Les observateurs du RAC ont suivi toutes les étapes : ouverture des bureaux, déroulement du vote, clôture et dépouillement. Leur mission consistait à vérifier la conformité des opérations avec le cadre juridique national et les standards internationaux de bonne administration électorale.
Selon Angeline Kel, la MOE-RAC a constaté une organisation globalement satisfaisante, malgré certaines difficultés logistiques et sécuritaires dans certaines zones. La participation des électeurs, la présence des forces de sécurité et l’engagement des acteurs politiques ont été relevés comme des éléments positifs. Toutefois, des irrégularités ponctuelles ont été signalées, notamment des retards dans l’ouverture de certains bureaux et des tensions mineures dans des localités sensibles.
La déclaration préliminaire met en avant plusieurs points essentiels : Inclusivité et transparence : La mission souligne les efforts des autorités pour garantir la participation des citoyens, mais insiste sur la nécessité d’améliorer la communication et l’accessibilité des informations électorales. Crédibilité du processus : Le déploiement massif d’observateurs et la rigueur méthodologique renforcent la confiance dans les résultats. Néanmoins, la MOE-RAC appelle à une vigilance accrue lors de la centralisation et de la publication des résultats. Sécurité et climat politique : Si le scrutin s’est déroulé dans un climat relativement apaisé, la mission note que certaines zones restent fragiles et nécessitent une attention particulière pour éviter des contestations ou violences post-électorales. Gestion du contentieux : La MOE-RAC insiste sur l’importance d’un traitement équitable et rapide des litiges électoraux, afin de préserver la légitimité des institutions.
Dans son allocution, Angeline Kel a rappelé que l’observation électorale n’est pas une fin en soi, mais un outil au service de la démocratie. Elle a salué l’engagement des observateurs, qui ont bravé parfois des conditions difficiles pour assurer une couverture représentative du scrutin. Elle a également insisté sur la responsabilité des autorités électorales et des acteurs politiques à respecter les règles du jeu démocratique.

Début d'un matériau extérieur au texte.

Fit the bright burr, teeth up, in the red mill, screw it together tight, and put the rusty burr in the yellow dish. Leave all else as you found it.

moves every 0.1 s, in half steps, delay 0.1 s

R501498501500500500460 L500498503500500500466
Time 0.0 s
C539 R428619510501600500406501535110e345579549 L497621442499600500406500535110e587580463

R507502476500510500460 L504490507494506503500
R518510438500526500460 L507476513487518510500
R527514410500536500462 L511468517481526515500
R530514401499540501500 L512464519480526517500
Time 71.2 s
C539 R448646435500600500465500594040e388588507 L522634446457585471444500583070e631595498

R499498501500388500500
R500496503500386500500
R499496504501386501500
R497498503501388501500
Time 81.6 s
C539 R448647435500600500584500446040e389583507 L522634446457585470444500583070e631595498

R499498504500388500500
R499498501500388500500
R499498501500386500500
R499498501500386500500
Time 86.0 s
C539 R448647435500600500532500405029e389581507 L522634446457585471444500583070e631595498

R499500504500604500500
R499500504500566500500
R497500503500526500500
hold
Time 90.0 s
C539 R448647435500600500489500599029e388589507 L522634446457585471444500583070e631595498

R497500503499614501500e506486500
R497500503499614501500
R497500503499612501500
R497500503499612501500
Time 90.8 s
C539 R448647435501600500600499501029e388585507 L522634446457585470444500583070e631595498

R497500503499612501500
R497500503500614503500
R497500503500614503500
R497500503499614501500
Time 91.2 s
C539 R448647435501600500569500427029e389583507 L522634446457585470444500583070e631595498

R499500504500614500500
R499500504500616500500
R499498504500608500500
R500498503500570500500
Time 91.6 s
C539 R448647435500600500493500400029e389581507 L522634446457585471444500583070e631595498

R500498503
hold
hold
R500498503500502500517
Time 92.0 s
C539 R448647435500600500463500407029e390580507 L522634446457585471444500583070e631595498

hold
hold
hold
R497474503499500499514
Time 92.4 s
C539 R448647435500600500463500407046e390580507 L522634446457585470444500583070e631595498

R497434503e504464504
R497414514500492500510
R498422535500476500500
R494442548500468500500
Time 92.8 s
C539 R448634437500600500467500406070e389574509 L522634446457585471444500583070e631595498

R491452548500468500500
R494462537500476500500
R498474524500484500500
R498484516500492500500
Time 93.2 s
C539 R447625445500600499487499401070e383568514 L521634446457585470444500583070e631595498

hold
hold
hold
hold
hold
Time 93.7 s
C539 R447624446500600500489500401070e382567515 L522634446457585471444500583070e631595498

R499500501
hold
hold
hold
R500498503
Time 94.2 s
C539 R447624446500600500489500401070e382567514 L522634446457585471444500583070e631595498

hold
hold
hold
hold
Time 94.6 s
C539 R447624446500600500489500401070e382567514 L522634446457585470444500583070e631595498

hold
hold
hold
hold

« La crédibilité d’un processus électoral repose sur la transparence, l’inclusivité et la confiance des citoyens. Notre mission continuera à suivre avec attention l’acheminement, la centralisation et la publication des résultats, afin d’évaluer l’intégrité du vote des Centrafricains », a-t-elle déclaré.
La MOE-RAC poursuivra son observation jusqu’à la proclamation officielle des résultats. Elle prévoit de publier un rapport final détaillé, incluant des recommandations pour améliorer les futurs processus électoraux. Parmi les pistes évoquées : Renforcer la formation des agents électoraux. Améliorer la logistique et la ponctualité des opérations. Garantir une meilleure communication avec les électeurs. Consolider la sécurité dans les zones sensibles. Promouvoir un dialogue inclusif entre les acteurs politiques et la société civile.
La déclaration préliminaire du Réseau Arc-en-Ciel constitue une étape cruciale dans l’évaluation des législatives du 26 avril 2026. Elle témoigne de l’importance de l’observation indépendante pour garantir des élections crédibles et renforcer la démocratie en République centrafricaine.
En attendant la publication des résultats officiels, le message du RAC est clair : vigilance, transparence et responsabilité doivent guider chaque étape du processus. Pour les citoyens, cette mission est un gage que leur voix compte et que la RCA continue son chemin vers une démocratie durable.